Zehn Jahre lang konnte der frühere SS-Obersturmbannführer Hermann Krumey völlig ungeschoren mitten unter uns leben. Schon 1947 wurden vor dem Nürnberger Gericht seine Schandtaten bloßgestellt. Aber niemand kümmerte sich darum.

Es ist unfaßlich, daß niemand es für notwendig hielt, die Protokolle der Nürnberger Prozesse nachzulesen.
Aus diesen Protokollen geht beispielsweise hervor, daß die Krankenschwester Julja Makowski am 16. November 1947 als Zeugin bekundete, daß Krumey unter dem Verdacht der Mitbeteiligung am Mord der Kinder von Lidice steht. Am 13. Juni 1942, neun Tage bevor Krumey in einem Fernschreiben von der Umwandererzentrale Litzmannstadt aus vom Reichssicherheitshauptamt einen Befehl über die „Weiterverwendung" der Kinder anforderte, traf er mit ihnen im Durchgangslager Lezna bei Lodz zusammen. Er unterhielt sich in tschechischer Sprache mit ihnen und veranlaßte in einer Anwandlung von Menschlichkeit, daß die Todgeweihten mit Brot und Margarine beköstigt wurden.

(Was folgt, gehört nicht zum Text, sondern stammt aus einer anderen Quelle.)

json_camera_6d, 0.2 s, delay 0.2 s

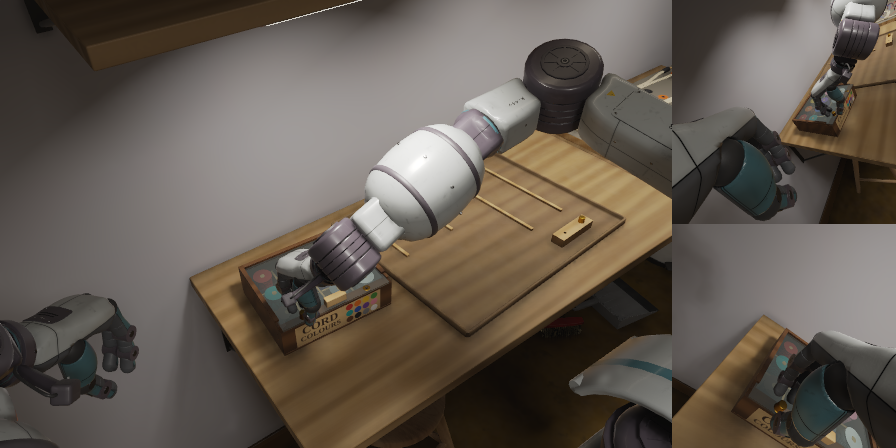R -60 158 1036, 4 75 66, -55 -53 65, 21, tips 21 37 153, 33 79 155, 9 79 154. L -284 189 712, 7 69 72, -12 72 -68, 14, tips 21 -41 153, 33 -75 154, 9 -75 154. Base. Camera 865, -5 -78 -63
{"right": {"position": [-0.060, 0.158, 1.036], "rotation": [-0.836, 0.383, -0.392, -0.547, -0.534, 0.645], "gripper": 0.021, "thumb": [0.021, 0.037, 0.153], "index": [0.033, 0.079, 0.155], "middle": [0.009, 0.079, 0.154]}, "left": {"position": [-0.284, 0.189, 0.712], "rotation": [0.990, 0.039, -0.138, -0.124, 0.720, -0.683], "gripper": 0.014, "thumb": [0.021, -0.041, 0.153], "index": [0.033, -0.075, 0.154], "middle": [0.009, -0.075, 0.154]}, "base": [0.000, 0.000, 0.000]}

Die von den Eltern weggerissenen Kinder waren, eingeschüchtert und schlecht bekleidet. Mitten in der Nacht wurden zwei Kinder eingeliefert, die vollkommen nackt waren. Unter größter Geheimhaltung wurden die Kinder von Lezna aus auf Lastautos weitertransportiert - in den Tod. Sie wurden nirgendwo registiert - so als ob sie gar nicht mehr existierten.

Den Abtransport leitete ein Gestapoangestellter aus Lodz namens Bromberg. Wo ist er heute? Ferner waren beteiligt: Marta Weick, ein Mann namens Schütz und dervermutliche Gestapochef von Lodz, Bradfisch.

Krumey wurde verhaftet. Krumey wurde freigelassen. Krumey wurde erneut verhaftet und zum zweiten Male freigelassen. Wird Krumey jemals für seine furchtbaren Verbrechen zur Verantwortung gezogen werden?
(die tat, 20.9.1958)   

Proteste gegen Freilassung Krumeys
Der Verband der tschechoslowakischen Widerstandskämpfer hat bei Bundesjustizminister Schäffer gegen die abermalige Freilassung des SS-Obersturmbannführers Hermann Krumey protestiert.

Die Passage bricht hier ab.